Me acompañó a la puerta. Me dio un abrazo eterno, que todavía puedo sentir, que puedo evocar y reconstruir cuando ando por el patio por el que él ya nunca más va a andar, en el que nunca jamás me lo voy a volver a encontrar viendo las copas de lo árboles y sorbiendo su taza de café, y dijo "Estoy bien orgulloso de vos. Ya te miro encaminado en la vida que querés vivir; en tu vida. Tu libro, ya lo tenés, tu hija, una familia, sos admirable, he descubierto en vos un hombre admirable y eso me hace enormemente feliz."

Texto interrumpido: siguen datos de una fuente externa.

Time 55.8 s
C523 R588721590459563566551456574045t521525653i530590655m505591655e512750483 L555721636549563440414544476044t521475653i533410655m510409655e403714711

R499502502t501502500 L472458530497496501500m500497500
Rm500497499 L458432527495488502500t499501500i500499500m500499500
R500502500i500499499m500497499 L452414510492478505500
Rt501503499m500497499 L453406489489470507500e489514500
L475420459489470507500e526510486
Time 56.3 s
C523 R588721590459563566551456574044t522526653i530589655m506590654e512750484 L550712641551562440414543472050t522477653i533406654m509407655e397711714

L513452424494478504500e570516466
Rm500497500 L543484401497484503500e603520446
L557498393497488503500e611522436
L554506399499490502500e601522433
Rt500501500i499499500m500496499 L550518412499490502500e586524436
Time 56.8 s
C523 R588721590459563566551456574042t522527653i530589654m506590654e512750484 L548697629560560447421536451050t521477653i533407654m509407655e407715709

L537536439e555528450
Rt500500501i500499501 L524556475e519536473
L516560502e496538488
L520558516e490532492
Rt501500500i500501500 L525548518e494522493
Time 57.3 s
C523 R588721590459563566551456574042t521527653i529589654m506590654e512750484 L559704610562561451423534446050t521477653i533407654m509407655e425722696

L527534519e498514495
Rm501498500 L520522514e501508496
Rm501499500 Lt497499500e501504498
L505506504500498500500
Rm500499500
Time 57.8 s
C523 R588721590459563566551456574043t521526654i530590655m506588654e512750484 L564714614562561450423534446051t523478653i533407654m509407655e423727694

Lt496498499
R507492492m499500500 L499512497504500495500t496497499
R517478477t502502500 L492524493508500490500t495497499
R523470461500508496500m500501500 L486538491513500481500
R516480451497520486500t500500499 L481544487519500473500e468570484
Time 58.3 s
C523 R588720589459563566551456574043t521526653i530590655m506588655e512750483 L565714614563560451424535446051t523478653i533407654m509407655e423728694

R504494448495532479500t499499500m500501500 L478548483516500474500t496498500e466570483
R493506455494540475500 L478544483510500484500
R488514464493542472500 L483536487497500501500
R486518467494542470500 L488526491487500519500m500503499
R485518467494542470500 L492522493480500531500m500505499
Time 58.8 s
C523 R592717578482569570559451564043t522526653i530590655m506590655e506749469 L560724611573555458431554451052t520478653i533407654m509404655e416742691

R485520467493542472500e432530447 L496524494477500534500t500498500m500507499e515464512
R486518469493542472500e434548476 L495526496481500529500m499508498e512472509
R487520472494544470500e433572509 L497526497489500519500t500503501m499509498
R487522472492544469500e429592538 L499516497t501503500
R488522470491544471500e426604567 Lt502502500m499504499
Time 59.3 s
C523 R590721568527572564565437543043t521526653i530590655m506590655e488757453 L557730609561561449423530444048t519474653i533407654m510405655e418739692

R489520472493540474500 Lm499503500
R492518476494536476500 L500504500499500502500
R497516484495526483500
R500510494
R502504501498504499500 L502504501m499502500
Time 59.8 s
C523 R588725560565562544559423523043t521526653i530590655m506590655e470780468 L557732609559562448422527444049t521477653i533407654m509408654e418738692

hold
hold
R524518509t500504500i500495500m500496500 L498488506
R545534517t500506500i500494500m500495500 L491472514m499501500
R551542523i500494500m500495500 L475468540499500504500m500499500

Lo miré a la cara, sin saber que era la última vez, la despedida definitiva, y de todas formas el tiempo quedó suspendido para siempre, anidado en aquellos ojos verdes que hoy deben ser una masa pútrida sobre una plancha de concreto. Fue un instante que se dislocó del discurrir habitual del tiempo y del universo, de la infinita cadena causal que nos constituye y que se alojó para siempre en un tiempo y un espacio equidistante al tiempo y al espacio, en mis entrañas, en la realidad única de una experiencia individual. "Todo lo que ves sos vos, papi", le dije, y lo besé. Luego crucé el patio y regresé a mi cabaña, con mi esposa y mi hija que dormía.

"Acompañame a fumarme un churro", le dije a mi esposa. Ella asintió con su dulce e infinita resignación.

B

He referido el extraño estado en el que mi percepción o el discurrir general de la realidad manifestaba. Es por eso, que llegados a este punto, todo se transforma en una cadena de terribles y sucesivos acontecimientos; instantes que tan pronto existían, eran abolidos por uno nuevo, que sería abolido por uno posterior, sin tiempo, sin aliento, sin aire o sangre en las venas para reaccionar tan rápido ante algo inesperado, absolutamente inesperado.

La enumeración de los acaecimientos que ocuparon la noche de ese viernes 7 de junio y la madrugada y la mañana del sábado 8 no debería ocupar tantas líneas. Me limitaré a referir los sucesos, como espectador impotente y desesperado que fui, pues de otra manera me son inaccesibles.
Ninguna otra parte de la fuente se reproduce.